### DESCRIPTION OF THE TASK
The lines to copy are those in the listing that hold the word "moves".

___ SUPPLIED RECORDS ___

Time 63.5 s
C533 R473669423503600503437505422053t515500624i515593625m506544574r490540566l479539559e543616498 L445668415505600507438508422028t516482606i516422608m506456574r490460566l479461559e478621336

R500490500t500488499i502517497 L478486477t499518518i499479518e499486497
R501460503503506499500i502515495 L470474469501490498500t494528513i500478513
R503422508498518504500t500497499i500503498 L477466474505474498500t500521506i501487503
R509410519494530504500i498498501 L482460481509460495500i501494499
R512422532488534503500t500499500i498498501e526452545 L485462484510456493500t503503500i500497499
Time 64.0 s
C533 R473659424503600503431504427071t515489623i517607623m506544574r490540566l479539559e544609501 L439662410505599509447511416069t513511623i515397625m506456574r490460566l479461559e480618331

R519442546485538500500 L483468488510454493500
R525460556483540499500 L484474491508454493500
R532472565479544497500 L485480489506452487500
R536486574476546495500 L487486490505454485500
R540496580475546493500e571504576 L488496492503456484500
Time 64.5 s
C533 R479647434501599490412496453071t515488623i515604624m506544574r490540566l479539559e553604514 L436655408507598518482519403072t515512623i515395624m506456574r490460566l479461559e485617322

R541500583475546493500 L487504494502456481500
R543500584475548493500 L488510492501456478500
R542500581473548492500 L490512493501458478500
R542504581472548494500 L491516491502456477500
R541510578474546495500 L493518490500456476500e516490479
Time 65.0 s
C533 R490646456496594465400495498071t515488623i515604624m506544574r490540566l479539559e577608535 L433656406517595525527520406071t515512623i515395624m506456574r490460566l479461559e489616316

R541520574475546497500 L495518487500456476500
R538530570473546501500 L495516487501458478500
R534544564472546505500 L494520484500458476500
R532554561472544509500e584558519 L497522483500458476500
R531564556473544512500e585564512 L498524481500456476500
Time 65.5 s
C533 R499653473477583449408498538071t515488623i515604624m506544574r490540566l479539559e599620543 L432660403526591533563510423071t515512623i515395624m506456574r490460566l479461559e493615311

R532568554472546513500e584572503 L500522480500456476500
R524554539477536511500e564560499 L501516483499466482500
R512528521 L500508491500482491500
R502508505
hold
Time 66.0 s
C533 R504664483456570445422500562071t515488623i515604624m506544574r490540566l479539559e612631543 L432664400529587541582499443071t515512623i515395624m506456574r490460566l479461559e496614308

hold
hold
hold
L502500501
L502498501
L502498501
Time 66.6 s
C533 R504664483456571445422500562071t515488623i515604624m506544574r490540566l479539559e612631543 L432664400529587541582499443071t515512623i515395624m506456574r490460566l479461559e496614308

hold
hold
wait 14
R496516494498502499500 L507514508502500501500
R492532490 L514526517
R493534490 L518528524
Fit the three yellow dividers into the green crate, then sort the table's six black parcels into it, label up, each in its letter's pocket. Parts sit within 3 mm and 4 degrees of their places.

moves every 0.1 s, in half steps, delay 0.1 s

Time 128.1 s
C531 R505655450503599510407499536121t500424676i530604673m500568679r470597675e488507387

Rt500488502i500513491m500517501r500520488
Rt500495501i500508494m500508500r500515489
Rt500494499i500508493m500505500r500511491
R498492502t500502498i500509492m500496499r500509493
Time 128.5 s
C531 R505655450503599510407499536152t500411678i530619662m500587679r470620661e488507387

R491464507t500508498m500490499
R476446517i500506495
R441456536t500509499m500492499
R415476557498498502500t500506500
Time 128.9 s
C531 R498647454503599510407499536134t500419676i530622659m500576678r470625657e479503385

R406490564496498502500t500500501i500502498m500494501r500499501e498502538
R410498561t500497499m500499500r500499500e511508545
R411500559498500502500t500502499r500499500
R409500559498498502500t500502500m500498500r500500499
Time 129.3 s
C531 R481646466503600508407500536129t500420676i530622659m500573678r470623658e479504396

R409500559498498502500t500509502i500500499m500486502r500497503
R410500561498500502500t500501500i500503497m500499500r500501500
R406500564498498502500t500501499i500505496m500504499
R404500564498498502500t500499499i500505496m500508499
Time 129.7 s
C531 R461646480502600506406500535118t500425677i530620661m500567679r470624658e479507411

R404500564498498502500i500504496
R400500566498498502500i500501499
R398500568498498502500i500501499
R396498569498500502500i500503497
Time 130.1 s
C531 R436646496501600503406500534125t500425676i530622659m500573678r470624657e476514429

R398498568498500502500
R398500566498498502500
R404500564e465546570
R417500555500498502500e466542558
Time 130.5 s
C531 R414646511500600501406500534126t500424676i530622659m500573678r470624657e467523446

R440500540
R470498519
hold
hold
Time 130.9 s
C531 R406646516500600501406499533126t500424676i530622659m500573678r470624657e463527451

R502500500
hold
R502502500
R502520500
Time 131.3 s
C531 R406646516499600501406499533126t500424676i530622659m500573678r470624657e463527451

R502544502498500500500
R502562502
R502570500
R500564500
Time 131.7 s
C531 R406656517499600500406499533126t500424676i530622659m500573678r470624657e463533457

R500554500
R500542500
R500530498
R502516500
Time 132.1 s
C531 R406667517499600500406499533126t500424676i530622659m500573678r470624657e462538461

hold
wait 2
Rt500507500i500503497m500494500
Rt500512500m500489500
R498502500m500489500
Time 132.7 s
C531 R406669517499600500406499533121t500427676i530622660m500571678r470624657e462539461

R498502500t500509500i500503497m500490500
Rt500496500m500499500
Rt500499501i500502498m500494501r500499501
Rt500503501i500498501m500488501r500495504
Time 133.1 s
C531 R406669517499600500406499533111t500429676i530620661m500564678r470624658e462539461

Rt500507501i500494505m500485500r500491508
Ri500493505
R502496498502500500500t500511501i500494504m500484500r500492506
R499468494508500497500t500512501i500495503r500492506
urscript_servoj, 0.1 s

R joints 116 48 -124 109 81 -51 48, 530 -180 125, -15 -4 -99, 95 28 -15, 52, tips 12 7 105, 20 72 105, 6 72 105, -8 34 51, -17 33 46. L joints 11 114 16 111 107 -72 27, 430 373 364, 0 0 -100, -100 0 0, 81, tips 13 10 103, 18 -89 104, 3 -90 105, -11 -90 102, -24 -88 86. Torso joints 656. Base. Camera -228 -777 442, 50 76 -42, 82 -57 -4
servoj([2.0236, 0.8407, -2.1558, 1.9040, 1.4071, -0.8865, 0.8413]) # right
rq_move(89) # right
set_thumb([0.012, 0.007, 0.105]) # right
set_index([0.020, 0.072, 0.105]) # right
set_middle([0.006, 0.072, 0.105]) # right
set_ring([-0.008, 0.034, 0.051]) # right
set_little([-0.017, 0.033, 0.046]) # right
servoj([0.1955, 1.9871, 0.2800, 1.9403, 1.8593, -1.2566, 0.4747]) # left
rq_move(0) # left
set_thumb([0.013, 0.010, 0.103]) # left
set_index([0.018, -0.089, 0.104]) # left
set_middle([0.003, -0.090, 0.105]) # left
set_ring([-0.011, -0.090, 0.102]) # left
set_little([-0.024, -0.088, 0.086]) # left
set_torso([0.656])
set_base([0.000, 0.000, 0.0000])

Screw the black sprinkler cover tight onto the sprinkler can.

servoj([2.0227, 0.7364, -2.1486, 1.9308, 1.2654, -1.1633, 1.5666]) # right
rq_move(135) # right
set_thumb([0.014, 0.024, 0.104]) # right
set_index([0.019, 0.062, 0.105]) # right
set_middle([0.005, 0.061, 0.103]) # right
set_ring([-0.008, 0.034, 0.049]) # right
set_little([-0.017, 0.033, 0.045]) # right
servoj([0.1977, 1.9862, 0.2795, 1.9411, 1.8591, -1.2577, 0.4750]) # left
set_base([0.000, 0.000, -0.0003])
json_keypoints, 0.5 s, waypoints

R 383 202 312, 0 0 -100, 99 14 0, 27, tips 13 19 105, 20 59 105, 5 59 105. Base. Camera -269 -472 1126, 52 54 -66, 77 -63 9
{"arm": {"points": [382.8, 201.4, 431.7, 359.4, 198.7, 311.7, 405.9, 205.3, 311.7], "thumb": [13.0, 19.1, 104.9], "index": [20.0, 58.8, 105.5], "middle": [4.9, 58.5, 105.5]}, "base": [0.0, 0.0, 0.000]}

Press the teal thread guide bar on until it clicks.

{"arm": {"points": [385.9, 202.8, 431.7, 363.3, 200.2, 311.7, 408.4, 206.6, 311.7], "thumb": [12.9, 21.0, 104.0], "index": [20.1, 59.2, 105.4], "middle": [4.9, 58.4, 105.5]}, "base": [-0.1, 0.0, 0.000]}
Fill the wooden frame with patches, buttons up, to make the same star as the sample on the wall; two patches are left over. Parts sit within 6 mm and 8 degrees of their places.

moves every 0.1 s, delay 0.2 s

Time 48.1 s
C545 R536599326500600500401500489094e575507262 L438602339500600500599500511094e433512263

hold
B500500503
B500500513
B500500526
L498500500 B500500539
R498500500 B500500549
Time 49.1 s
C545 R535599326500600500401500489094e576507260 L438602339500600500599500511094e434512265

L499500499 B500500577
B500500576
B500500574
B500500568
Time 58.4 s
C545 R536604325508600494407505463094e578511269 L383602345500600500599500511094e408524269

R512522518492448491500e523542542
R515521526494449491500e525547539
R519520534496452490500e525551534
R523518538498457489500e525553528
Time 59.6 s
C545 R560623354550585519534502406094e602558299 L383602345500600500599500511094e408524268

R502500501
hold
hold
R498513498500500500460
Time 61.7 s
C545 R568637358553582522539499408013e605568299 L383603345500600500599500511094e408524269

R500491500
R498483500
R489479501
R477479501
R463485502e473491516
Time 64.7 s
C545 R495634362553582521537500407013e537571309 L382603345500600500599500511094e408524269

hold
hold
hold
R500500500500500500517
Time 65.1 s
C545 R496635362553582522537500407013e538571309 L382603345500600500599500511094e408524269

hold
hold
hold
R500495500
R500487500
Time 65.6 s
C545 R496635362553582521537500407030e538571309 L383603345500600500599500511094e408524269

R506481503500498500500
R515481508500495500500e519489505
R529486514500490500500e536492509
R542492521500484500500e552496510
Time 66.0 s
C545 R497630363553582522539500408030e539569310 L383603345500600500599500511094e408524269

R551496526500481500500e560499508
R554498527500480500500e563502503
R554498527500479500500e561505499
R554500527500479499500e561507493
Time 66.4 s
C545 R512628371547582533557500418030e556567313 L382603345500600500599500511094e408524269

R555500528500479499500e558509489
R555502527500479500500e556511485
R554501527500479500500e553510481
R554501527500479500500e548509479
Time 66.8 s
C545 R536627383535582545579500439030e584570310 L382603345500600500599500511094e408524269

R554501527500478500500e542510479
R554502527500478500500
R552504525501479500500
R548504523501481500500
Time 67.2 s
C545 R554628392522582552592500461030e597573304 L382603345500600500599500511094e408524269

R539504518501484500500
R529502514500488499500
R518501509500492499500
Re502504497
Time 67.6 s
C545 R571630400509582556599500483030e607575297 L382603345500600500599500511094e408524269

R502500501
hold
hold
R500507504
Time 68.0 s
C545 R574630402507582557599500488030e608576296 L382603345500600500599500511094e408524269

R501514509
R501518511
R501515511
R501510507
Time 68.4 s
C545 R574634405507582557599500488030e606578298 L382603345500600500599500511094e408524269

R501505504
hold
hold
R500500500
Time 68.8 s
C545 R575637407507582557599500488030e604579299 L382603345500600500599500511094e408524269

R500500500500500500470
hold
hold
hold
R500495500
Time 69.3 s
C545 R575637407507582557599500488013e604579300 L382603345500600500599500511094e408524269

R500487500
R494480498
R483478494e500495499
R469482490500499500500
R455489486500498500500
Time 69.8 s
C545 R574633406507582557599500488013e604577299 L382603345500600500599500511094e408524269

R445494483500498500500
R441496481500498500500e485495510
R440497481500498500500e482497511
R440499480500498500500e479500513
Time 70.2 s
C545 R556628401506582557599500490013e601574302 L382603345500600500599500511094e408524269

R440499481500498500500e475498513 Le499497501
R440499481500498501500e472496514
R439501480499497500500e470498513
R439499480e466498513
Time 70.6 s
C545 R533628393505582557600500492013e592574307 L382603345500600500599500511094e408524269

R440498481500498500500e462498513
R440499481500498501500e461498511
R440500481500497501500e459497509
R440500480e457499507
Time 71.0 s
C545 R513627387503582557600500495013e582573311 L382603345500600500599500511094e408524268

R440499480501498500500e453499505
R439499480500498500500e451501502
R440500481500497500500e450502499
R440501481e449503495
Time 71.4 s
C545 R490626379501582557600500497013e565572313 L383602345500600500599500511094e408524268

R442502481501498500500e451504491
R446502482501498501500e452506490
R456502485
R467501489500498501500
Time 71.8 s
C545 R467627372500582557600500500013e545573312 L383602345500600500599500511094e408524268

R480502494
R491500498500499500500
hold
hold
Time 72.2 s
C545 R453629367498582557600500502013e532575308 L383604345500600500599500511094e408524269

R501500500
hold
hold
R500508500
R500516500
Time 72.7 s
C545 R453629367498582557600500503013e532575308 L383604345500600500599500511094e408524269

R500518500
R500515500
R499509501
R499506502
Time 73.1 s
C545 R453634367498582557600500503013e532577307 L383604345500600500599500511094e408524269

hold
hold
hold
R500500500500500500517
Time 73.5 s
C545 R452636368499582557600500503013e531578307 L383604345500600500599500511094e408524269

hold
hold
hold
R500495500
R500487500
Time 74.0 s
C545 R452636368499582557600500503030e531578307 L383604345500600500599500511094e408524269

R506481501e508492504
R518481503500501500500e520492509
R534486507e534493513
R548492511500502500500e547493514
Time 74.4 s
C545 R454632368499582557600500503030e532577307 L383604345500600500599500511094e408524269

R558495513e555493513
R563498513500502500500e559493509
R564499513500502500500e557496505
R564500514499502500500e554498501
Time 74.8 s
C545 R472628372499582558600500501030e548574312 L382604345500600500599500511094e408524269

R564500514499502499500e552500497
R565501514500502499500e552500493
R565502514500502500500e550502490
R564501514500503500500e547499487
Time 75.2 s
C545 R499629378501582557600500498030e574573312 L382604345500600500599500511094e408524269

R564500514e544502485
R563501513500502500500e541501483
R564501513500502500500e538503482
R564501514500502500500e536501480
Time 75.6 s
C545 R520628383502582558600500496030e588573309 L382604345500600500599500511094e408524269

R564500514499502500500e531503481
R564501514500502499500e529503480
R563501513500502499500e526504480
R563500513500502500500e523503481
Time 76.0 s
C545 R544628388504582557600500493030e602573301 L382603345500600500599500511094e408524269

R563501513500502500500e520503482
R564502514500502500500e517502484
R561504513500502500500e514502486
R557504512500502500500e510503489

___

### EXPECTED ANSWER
moves every 0.1 s, in half steps, delay 0.1 s
moves every 0.1 s, delay 0.2 s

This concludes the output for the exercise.